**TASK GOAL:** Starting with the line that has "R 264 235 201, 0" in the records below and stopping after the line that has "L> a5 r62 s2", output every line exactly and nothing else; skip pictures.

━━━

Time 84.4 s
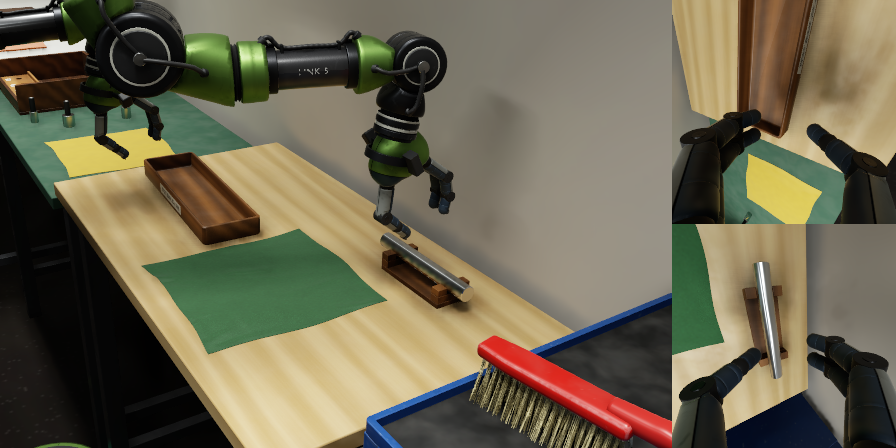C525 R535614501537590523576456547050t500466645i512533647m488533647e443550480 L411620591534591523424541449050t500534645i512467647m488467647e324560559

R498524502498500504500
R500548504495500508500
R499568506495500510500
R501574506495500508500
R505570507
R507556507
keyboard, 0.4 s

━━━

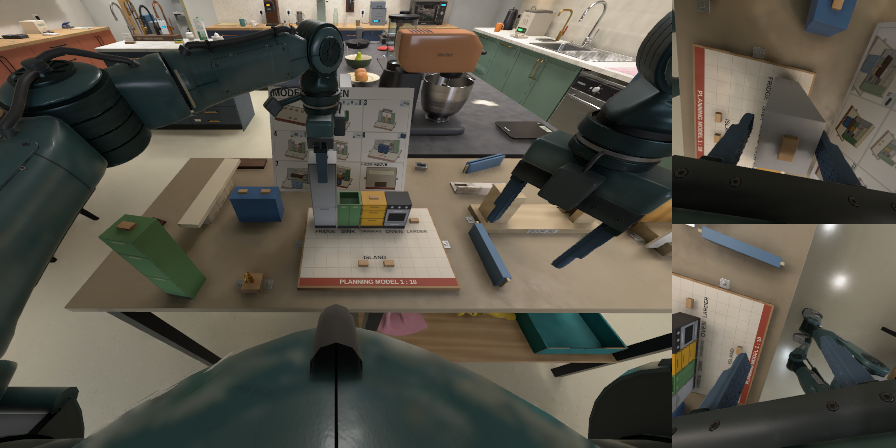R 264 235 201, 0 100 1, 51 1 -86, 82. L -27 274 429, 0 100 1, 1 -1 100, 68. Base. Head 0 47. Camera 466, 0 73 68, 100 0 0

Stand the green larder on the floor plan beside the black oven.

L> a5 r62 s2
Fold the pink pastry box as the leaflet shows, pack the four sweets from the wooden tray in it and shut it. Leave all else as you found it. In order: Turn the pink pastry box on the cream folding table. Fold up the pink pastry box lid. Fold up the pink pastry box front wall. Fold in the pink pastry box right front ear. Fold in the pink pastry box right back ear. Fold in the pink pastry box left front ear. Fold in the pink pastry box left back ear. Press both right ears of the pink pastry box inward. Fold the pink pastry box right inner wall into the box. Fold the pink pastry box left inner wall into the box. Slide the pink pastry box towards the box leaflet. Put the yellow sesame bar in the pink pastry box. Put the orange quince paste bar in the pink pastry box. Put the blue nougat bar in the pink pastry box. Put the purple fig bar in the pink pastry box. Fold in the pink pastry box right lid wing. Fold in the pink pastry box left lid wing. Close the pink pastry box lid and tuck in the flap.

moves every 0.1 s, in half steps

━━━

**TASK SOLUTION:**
R 264 235 201, 0 100 1, 51 1 -86, 82. L -27 274 429, 0 100 1, 1 -1 100, 68. Base. Head 0 47. Camera 466, 0 73 68, 100 0 0

Stand the green larder on the floor plan beside the black oven.

L> a5 r62 s2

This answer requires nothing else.